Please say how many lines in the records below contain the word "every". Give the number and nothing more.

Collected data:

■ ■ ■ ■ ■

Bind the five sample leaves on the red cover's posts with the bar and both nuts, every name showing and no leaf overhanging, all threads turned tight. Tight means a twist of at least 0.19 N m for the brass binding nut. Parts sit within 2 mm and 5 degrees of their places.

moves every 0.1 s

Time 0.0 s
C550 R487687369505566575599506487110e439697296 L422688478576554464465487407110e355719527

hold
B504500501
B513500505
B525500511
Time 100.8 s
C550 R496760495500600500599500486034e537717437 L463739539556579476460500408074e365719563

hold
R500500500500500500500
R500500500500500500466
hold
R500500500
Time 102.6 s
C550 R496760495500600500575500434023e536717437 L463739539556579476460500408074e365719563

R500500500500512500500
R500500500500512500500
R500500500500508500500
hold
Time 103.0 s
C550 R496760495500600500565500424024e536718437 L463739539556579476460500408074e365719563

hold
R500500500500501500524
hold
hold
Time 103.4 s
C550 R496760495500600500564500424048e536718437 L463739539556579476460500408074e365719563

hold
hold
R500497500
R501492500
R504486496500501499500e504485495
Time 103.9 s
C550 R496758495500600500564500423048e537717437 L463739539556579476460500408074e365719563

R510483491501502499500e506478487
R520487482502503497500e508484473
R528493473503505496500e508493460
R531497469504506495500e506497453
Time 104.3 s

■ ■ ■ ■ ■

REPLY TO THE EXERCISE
2